慈云数据 2024-04-02 技术支持 508 0

    经过一番折腾后,终于实现了想要的效果。经过一番的测试,发现运行的表现还不错,因此这里记录一下。

sherpa-ncnn相关动态库编译

    首先是下载sherpa-ncnn这个工程进行编译,我们可以直接从这个github的地址下载:sherpa-ncnn;如果无法访问github或无法下载的,我已将相关资源及编译好的动态库放在文章的开头。

    下载完成后,按照k2-fsa.github上文档的步骤,使用ndk进行编译。实际这里在文档中写得已经比较清楚了,只需要按照上面的步骤进行即可。当然这里我也记录下我的编译过程:

    首先在Android Studio中安装ndk,下面是我已经安装好的截图

在这里插入图片描述

    从上图可以看到安装完成后ndk所在的路径,我这里就是/Users/wushijia/Library/Android/sdk/ndk,在该路径中可以看到我们已经安装的内容;这里也给出我的文件夹截图,当然我已经安装过多个ndk版本,所以效果如下:

在这里插入图片描述

    接着就是按照文档的步骤,对动态库进行编译。我们可以现在命令行中,进入sherpa-ncnn-master工程目录,然后设置ndk环境变量。
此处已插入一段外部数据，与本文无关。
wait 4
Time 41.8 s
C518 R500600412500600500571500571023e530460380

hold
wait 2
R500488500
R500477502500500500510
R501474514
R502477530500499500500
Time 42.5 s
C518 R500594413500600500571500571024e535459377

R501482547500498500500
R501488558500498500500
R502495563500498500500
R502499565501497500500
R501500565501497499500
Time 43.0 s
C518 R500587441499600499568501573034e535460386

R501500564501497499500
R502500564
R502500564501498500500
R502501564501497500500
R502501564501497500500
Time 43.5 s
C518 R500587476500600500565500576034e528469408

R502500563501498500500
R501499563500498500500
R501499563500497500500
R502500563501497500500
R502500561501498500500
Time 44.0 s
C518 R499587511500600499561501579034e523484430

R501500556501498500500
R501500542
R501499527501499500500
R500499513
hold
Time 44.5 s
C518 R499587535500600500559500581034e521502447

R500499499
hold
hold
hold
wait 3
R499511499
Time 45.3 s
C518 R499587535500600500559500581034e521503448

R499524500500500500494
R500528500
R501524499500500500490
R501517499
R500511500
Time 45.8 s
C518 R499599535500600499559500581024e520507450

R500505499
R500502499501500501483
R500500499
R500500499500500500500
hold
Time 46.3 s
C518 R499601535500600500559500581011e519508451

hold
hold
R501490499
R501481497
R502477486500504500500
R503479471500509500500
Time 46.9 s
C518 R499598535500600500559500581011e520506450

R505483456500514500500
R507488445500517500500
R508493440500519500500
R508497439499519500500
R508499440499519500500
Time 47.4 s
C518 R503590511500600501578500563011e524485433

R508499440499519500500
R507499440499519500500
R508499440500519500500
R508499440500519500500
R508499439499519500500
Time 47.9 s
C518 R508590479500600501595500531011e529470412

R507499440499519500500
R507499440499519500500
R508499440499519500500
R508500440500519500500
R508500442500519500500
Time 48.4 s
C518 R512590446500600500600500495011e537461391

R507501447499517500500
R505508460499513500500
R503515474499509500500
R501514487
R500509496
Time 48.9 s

根据我的ndk路径,这里我选用版本最高的一个ndk路径,执行下面的命令:

export ANDROID_NDK=/Users/wushijia/Library/Android/sdk/ndk/26.2.11394342

    上面的命令只是对当前命令行临时的设置环境变量,当然我就不去修改系统文件了;可能退出后就失效了,所以只是在编译动态库的时候设置一下,这里要注意。

    设置好环境变量后,我们就可以在sherpa-ncnn-master工程路径中分别执行如下几个命令文件:

./build-android-arm64-v8a.sh
./build-android-armv7-eabi.sh
./build-android-x86-64.sh
./build-android-x86.sh

    命令执行成功后,我们会在脚本的同级目录下得到如下几个文件夹:

在这里插入图片描述

    在每个文件夹中都会包含相应的install/lib/*.so文件,这就是Android中所需的动态库了。

Android工程整合

    接下来将对应的动态库复制到Android Studio工程jniLibs中对应的目录,效果如下:

在这里插入图片描述

    在上一步完成之后,我们还要将预训练模型拷贝到Android工程中,效果如下:

在这里插入图片描述

    在完成上一步之后,我们就可以开始调用了。

    这里读取文件的方式,我引用了一个别人的kotlin代码来读取模型文件。所以在我的工程中实现的方式变成了java代码调用kotlin代码,虽然有些混乱,但也勉强能用。我的java文件夹如下:

在这里插入图片描述

    这里需要注意的是,由于Android中动态库的调用是需要和java包名关联的,所以我们引用别人的动态库,包名也必须按照别人的规则来。所以SherpaNcnn.kt文件所在的包名必须是k2fsa.sherpa.ncnn,否则运行时会提示动态库里找不到相应函数。这里总不能去修改动态库的内容吧,又要修改C++源码,直接按照别人的包名来是最方便的。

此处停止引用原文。